Beth Israel Deaconess Medical Center, a hospital affiliated with Harvard University, is using AI from Amazon to boost its operating room capacity and make tasks like patient scheduling more cost-effective. Amazon’s AI software predicts when patients are likely to miss appointments, alerts staff to missing paperwork, and helps physicians book and estimate operating room times more precisely. Engineers from the hospital and Amazon analyzed data about surgeries to create the hospital’s new scheduling system, which has increased the hospital’s operating room capacity by 30 percent.

9. Heat-Seeking Drones Help Rescuers

Rescue crews used drones equipped with thermal-imaging technology to search for individuals in collapsed buildings in the aftermath of a tornado that killed 23 people in Alabama. While it is unclear if the drones helped find anyone, the drones did help rescuers confirm that they had not missed anyone during their search.
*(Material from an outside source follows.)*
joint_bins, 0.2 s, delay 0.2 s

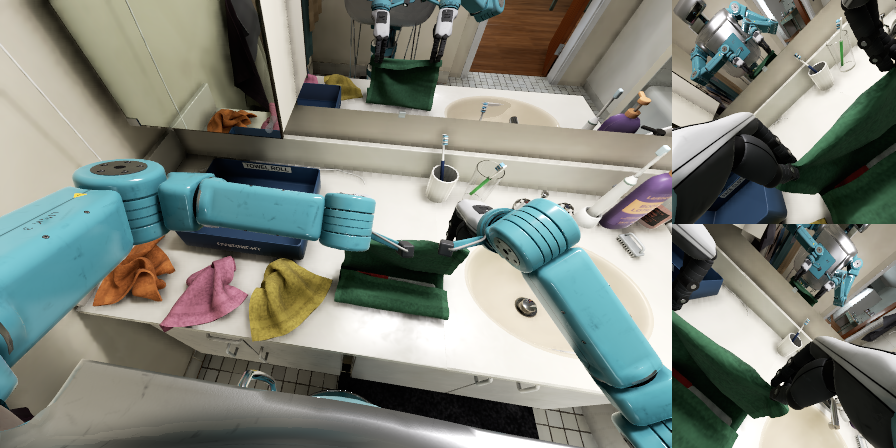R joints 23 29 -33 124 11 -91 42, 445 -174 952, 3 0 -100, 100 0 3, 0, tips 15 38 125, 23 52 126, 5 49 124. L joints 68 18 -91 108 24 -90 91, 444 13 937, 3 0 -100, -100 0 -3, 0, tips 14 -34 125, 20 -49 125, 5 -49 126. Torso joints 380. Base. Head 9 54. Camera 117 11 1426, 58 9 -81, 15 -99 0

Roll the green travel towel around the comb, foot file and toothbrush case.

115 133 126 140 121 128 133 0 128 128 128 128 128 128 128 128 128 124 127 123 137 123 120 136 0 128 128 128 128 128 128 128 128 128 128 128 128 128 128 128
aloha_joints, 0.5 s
10. Finding Ethical Cobalt with AI

A new startup called Kobold is using AI to analyze geological, physical, and chemical datasets to find potential cobalt mining sites outside of the Democratic Republic of Congo (DRC). Most lithium-ion batteries, which power devices such as smartphones, use cobalt, and the DRC provided 68 percent of the world’s mined cobalt in 2017. It is common, however, for children in the DRC to mine cobalt in toxic environments.